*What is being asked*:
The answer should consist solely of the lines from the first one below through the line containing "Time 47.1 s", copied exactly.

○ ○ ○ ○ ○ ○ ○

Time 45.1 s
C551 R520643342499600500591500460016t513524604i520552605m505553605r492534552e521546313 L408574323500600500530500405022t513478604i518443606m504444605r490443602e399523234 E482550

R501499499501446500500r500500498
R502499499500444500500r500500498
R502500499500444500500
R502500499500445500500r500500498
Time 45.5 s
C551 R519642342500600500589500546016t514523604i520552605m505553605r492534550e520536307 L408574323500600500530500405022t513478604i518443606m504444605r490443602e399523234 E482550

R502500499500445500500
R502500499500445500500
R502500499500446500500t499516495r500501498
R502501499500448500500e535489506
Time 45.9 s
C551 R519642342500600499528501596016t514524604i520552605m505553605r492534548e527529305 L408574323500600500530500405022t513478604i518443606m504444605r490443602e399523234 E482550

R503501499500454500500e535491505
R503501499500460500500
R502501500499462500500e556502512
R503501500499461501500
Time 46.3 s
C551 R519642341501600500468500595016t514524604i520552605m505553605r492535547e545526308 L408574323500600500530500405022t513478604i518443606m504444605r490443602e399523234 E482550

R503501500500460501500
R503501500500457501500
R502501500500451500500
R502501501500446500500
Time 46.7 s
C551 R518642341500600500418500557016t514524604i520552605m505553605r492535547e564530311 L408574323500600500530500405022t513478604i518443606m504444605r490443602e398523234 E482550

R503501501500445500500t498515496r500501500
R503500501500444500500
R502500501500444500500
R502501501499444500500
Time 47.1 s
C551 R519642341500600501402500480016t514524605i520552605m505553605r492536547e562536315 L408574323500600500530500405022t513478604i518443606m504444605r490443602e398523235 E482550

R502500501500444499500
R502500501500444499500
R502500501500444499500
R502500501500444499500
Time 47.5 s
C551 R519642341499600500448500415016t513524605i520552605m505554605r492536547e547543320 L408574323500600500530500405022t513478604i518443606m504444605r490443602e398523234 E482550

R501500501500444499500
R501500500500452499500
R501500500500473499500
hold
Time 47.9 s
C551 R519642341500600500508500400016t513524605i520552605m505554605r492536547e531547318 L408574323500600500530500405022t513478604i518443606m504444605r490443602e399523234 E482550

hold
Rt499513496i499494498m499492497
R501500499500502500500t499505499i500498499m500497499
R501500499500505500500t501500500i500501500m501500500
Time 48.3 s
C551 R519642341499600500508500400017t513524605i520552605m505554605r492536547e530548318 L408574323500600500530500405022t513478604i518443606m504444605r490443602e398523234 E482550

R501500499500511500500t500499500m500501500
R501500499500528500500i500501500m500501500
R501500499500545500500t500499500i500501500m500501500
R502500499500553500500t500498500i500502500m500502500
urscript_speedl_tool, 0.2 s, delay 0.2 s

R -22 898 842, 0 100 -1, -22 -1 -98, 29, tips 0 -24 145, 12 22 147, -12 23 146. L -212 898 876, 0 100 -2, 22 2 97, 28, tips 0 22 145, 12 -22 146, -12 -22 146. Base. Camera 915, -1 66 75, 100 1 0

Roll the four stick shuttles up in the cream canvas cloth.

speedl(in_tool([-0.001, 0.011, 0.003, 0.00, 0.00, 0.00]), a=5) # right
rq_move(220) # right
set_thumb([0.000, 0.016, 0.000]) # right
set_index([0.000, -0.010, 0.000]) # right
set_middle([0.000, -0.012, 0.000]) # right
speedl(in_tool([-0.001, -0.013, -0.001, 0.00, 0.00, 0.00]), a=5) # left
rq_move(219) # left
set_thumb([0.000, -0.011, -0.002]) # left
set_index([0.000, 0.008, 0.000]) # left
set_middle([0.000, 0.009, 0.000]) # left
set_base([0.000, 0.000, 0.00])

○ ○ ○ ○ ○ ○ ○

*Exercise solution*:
Time 45.1 s
C551 R520643342499600500591500460016t513524604i520552605m505553605r492534552e521546313 L408574323500600500530500405022t513478604i518443606m504444605r490443602e399523234 E482550

R501499499501446500500r500500498
R502499499500444500500r500500498
R502500499500444500500
R502500499500445500500r500500498
Time 45.5 s
C551 R519642342500600500589500546016t514523604i520552605m505553605r492534550e520536307 L408574323500600500530500405022t513478604i518443606m504444605r490443602e399523234 E482550

R502500499500445500500
R502500499500445500500
R502500499500446500500t499516495r500501498
R502501499500448500500e535489506
Time 45.9 s
C551 R519642342500600499528501596016t514524604i520552605m505553605r492534548e527529305 L408574323500600500530500405022t513478604i518443606m504444605r490443602e399523234 E482550

R503501499500454500500e535491505
R503501499500460500500
R502501500499462500500e556502512
R503501500499461501500
Time 46.3 s
C551 R519642341501600500468500595016t514524604i520552605m505553605r492535547e545526308 L408574323500600500530500405022t513478604i518443606m504444605r490443602e399523234 E482550

R503501500500460501500
R503501500500457501500
R502501500500451500500
R502501501500446500500
Time 46.7 s
C551 R518642341500600500418500557016t514524604i520552605m505553605r492535547e564530311 L408574323500600500530500405022t513478604i518443606m504444605r490443602e398523234 E482550

R503501501500445500500t498515496r500501500
R503500501500444500500
R502500501500444500500
R502501501499444500500
Time 47.1 s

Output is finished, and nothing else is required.